Followers

Sunday 7 October 2012

Moje kotki w butach i podróż samochodem

Miałam Wam napisać jak kotki zniosły podróż i czy lekarstwo pomogło.... A więc Tigerek przespał prawie całą podróż i nie było płakania i miaukania że chce wyjść z kontenerka.... Więc w jego wypadku lek poskutkował....

Franek zrobił dwa razy kupkę w samochodzie w kontenerku jedną po 15 minutach podróży a drugą na 20 minut przed domem po pierwszej wystarczyło wyrzucic podkład po drugiej umyć całego kotka i kontenerek.... ale tez pospał w samochodzie z godzinkę i nie wymiotował a co za tym idzie w jakimś sensie poskutkowało na niego lekarstwo ale jednak nie jest to takie działanie jakie było obiecane przez veta aczkolwiek na pewno zniósł ją spokojniej niż zazwyczaj......

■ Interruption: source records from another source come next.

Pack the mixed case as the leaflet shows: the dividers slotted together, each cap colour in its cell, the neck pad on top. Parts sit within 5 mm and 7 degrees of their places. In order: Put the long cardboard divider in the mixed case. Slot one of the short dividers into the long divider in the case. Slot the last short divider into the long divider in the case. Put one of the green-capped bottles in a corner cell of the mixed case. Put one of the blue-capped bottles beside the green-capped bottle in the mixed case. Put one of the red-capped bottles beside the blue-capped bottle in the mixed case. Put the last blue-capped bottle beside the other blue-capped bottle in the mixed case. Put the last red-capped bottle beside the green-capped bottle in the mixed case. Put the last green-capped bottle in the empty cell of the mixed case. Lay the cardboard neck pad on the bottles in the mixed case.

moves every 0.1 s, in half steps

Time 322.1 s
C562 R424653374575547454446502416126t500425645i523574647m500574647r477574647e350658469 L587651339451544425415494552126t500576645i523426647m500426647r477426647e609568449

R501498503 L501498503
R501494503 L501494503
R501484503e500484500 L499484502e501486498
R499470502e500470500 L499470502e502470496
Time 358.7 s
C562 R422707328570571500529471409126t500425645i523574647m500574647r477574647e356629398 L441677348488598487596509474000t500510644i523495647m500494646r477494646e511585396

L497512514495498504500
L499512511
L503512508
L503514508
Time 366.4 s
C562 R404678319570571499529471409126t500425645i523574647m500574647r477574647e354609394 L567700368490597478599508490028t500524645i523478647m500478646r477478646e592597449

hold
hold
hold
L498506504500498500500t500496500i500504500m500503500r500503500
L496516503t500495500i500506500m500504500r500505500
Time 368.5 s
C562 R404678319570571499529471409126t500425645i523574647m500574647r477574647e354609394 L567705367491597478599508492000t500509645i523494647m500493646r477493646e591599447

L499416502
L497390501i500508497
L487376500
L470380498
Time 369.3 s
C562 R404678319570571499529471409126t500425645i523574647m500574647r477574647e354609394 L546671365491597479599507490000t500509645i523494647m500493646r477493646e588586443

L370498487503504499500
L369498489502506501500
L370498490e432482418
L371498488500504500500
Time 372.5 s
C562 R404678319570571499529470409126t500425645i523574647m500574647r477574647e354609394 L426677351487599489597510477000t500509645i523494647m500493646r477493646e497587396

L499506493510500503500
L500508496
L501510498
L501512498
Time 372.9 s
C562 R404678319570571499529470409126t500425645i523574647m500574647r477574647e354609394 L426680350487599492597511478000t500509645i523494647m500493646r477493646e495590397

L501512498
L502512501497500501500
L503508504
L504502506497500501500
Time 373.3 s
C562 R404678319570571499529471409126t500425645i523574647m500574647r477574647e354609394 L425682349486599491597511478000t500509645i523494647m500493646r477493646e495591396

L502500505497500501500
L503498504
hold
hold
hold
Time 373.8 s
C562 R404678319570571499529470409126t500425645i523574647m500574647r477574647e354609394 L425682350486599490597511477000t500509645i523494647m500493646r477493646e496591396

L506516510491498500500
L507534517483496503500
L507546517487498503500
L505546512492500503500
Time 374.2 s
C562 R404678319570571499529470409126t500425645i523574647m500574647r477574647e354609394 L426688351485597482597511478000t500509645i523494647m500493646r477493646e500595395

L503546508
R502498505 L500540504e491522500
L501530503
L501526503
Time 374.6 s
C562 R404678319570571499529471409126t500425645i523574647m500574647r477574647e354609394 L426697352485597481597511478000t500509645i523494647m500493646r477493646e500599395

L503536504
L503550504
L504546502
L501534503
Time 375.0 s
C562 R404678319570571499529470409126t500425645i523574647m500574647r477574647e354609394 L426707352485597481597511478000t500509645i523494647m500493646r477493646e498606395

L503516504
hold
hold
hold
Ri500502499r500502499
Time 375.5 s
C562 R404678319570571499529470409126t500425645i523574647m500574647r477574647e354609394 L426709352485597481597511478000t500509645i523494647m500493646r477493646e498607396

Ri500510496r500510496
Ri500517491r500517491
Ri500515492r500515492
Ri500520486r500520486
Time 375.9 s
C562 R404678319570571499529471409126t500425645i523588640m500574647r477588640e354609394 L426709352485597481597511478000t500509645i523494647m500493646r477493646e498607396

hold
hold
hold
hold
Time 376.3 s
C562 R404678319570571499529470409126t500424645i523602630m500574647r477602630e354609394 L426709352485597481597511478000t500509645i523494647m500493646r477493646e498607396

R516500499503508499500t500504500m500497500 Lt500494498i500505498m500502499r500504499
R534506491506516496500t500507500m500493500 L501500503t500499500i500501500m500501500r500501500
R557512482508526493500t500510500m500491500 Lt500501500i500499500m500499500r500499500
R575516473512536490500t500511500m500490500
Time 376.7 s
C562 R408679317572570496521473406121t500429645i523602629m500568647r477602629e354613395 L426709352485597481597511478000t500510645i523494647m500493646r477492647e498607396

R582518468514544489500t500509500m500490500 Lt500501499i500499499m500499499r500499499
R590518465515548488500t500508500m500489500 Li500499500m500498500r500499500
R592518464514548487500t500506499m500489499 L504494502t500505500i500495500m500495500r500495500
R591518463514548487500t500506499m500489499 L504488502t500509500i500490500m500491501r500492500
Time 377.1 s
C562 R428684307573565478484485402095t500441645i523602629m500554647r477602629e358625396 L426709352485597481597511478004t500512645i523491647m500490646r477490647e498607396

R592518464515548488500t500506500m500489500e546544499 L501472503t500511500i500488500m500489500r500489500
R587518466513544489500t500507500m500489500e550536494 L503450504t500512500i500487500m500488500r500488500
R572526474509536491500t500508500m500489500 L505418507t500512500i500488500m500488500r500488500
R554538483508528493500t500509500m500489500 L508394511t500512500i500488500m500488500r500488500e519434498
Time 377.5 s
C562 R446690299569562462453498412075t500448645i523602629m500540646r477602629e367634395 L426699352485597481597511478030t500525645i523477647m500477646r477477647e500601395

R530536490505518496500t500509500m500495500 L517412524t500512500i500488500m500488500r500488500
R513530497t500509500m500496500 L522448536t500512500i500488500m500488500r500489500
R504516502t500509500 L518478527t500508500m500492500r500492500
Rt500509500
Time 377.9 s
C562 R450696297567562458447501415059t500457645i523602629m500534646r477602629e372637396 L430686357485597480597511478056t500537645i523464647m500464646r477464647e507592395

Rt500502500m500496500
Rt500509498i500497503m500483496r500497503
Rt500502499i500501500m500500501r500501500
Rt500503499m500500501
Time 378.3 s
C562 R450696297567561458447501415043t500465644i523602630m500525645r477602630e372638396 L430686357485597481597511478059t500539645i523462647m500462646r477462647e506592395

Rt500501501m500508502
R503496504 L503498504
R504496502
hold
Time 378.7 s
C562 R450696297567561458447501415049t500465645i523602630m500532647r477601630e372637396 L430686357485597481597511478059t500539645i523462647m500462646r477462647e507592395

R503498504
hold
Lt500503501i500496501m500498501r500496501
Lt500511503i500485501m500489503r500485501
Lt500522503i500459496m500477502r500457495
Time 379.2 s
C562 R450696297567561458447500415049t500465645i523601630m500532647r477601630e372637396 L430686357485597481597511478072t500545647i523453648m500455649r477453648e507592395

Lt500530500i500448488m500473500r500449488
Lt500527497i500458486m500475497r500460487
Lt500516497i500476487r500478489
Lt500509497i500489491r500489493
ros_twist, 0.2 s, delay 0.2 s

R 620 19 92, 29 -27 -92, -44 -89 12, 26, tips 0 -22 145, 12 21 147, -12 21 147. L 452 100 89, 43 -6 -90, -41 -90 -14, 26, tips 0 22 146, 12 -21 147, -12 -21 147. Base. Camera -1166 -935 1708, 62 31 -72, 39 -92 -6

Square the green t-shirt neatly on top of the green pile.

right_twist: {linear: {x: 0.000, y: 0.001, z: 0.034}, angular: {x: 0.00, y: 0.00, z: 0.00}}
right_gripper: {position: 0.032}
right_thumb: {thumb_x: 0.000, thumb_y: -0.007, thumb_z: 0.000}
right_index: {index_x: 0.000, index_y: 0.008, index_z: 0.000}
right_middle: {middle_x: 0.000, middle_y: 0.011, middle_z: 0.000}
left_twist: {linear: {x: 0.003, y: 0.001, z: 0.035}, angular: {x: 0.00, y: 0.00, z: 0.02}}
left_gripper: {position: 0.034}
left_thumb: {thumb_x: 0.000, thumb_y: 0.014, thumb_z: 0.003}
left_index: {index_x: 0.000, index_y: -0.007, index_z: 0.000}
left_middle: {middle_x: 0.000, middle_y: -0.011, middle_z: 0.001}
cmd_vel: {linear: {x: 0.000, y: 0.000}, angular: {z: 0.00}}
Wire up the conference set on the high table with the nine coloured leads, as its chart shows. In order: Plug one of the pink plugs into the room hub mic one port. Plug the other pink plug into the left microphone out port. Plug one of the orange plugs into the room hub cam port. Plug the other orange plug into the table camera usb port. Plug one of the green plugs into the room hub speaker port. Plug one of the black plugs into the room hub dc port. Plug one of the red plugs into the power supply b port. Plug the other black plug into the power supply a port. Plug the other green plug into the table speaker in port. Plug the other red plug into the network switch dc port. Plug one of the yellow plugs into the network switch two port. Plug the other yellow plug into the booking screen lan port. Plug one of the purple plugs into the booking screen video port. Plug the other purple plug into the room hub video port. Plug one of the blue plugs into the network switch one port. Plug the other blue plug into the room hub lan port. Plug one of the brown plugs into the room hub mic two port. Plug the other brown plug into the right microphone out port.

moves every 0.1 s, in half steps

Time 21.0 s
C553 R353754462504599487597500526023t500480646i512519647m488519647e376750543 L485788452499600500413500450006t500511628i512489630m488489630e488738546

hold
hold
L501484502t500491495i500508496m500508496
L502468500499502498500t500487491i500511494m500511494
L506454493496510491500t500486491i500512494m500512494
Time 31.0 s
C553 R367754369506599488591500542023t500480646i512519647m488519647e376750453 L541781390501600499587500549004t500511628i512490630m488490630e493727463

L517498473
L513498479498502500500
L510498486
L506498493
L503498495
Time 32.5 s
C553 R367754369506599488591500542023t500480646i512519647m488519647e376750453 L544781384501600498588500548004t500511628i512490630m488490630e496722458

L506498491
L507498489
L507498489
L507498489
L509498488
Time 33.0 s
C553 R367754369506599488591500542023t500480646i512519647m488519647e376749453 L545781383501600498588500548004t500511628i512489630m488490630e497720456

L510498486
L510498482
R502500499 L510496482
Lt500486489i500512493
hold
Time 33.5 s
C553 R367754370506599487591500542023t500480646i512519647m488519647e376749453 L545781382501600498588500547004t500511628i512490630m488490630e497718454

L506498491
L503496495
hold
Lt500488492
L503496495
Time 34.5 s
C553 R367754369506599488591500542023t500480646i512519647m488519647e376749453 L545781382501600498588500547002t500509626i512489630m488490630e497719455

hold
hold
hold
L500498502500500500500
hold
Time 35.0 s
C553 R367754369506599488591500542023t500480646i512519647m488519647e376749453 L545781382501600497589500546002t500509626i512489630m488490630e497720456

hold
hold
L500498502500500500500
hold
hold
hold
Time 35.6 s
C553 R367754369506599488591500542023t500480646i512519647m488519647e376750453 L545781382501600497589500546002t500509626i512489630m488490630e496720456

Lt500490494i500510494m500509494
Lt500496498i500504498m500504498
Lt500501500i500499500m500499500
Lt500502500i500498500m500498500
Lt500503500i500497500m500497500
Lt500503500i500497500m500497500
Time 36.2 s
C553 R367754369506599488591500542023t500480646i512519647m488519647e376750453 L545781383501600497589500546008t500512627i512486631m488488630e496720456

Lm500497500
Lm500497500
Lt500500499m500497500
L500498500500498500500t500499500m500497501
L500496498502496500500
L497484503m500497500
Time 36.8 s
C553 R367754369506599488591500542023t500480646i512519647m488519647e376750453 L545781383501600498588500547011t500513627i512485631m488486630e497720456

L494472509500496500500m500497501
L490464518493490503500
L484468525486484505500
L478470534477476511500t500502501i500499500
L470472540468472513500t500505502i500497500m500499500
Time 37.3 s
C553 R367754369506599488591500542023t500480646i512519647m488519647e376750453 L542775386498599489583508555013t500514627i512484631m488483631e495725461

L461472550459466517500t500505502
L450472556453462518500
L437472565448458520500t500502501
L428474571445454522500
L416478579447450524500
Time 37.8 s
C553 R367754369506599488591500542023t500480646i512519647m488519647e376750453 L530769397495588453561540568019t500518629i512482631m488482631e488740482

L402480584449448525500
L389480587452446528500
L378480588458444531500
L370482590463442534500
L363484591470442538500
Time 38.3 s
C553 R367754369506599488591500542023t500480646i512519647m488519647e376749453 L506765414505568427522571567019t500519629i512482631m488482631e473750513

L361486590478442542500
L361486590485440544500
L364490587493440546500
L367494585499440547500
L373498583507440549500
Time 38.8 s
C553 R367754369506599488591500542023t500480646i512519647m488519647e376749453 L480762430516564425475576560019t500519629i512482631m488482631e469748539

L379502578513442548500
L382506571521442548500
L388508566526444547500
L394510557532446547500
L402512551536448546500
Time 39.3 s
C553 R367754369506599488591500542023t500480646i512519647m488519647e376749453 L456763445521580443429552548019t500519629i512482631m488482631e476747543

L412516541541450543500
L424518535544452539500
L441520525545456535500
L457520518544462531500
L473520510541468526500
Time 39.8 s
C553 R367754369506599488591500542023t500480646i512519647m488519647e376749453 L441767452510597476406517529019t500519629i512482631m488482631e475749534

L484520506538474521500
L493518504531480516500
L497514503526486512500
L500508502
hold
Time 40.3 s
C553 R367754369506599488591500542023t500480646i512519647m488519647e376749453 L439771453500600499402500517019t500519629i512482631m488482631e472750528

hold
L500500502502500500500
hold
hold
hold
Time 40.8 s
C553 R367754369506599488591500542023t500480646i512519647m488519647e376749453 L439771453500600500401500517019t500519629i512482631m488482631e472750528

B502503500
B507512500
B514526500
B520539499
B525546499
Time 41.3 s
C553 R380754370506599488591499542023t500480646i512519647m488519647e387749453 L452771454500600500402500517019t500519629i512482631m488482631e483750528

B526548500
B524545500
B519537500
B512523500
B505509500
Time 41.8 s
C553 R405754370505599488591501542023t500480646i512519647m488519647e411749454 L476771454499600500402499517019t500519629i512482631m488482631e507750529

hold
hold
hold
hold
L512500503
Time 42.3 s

Tak więc poniekąd jestem zadowolona :) Co do kolejnych obaw bardzo bałam się jak zniosa zmianę domu na tymczasowy ale Tiger zaaklimatyzował sie po 15 minutach a Franek po 3 godzinach więc bez wiekszych problemów :) W takim razie teraz zostaje tylko poczekać co będzie w poniedziałek trzymajcie dalej kciuki :)


2 comments:

Dziękuję Ci bardzo za komentarz :* Każdy komentarz jest bardzo dla mnie ważny i istotny, jednakże bądź świadoma/świadomy, że komentarze są moderowane i wszystkie komentarze bedące reklamą, obraźliwe, czy też nic nie wnoszące do tematu nie będą publikowane. Rozważ czy to co piszesz ma odniesienie do treści posta jak również, czy poprzez słowa użyte w komentarzu nikogo nie obrażasz ?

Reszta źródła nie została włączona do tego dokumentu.